En ces premiers jours de 2019, le changement est radical. Affaibli par la crise politique et sociale des «gilets jaunes», Emmanuel Macron a perdu beaucoup de sa superbe sur le plan international. Plus grave: alors que l’euro a fêté ses 20 ans le 1er janvier, la France risque de se retrouver acculée cette année à une aggravation des déficits similaire à celle de l’Italie, parvenue de son côté à sauver en décembre son projet de budget grâce à un compromis trouvé in extremis avec l’exécutif communautaire.

L’axe tissé par Matteo Salvini avec le chancelier autrichien Sébastian Kurz, le premier ministre hongrois, Viktor Orban, et l’homme fort de la Roumanie Liviu Dragnea (dont le pays assume la présidence semestrielle de l’Union jusqu’au 31 juin) est donc désormais en position de force à quelques jours du vote des députés britanniques sur le Brexit, le 15 janvier. Même si Emmanuel Macron et Angela Merkel se retrouveront le 22 janvier à Aix-la-Chapelle pour signer un nouveau traité de l’Elysée sur la coopération franco-allemande, la digue anti-populiste rêvée par le président français se fissure de toute part.

Notre système est pensé pour un mouvement horizontal et spontané comme le vôtre et nous serons heureux si vous voulez l’utiliserLuigi Di Maio, vice-premier ministre italien et chef du Mouvement 5 étoiles

Les «gilets jaunes» ont en plus une vertu: plus leur mouvement dure et plus il s’enracine, plus les thèses défendues par les populistes au pouvoir en Italie gagnent en crédibilité. Ce qui pouvait encore apparaître comme une exception péninsulaire et méditerranéenne devient, si la France bascule à son tour dans le populisme, une évidence continentale.

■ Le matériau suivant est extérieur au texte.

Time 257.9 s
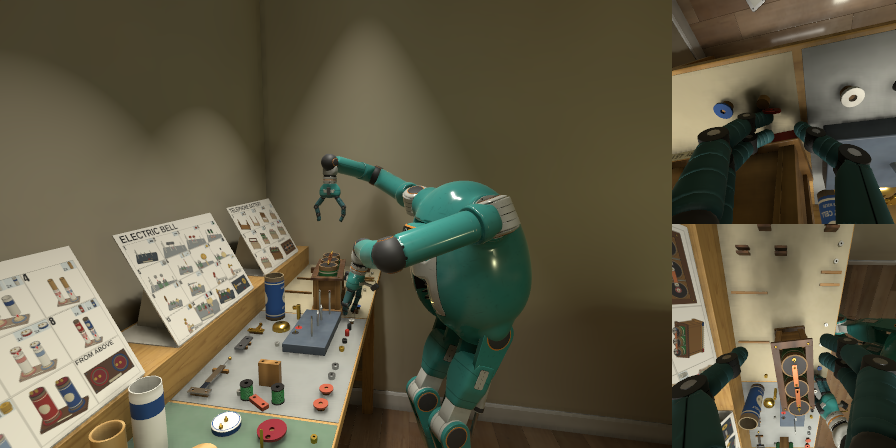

Pas étonnant, dès lors, que Luigi Di Maio ait proposé aux protestataires français, sur son blog, «d’organiser des événements sur le territoire», de «choisir des candidats», de «définir le programme électoral» en vue d’une potentielle liste aux élections européennes et de mettre à leur disposition la plate-forme numérique «Rousseau» de son mouvement. Pas étonnant aussi que le ministre italien du Travail, souligne les similitudes entre les manifestations françaises et l’émergence de son propre mouvement, qui s’est toujours revendiqué de la démocratie directe contre la démocratie représentative. «Notre système est pensé pour un mouvement horizontal et spontané comme le vôtre et nous serons heureux si vous voulez l’utiliser», a expliqué le vice-premier ministre italien. Traduisez: nos méthodes ont fait leurs preuves. Elles sont à votre disposition.

Une France affaiblie

Sur le papier, la France n’est pas un terrain de chasse aisé. Entre la France Insoumise de Jean-Luc Mélenchon et le Rassemblement national de Marine Le Pen, le ratissage politique souverainiste, eurosceptique et populiste semble bien verrouillé. Sauf que ni l’un ni l’autre n’ont pour l’heure réussi – malgré leurs tentatives – à mettre les «gilets jaunes» sous coupe réglée. Et que l’actuel gouvernement italien a plutôt intérêt à une France faible, chaotique, affaiblie à Bruxelles.

Mieux: une bataille politique italienne interposée se joue aussi sur le terrain de l’Hexagone. Sorti de nulle part, éclaté en différentes tendances, issu de la société civile, le Mouvement 5 étoiles voit d’un assez bon œil ces «gilets jaunes» hors carcan politique, sorte d’accélérateur européen du populisme de la base, face à la tendance nationaliste et pyramidale représentée par la Lega de Salvini. Lequel est pour sa part beaucoup plus proche du Rassemblement national de Marine Le Pen et des thèses propagées au cours de ses tournées européennes par Steve Bannon, l’ex-conseiller de Donald Trump.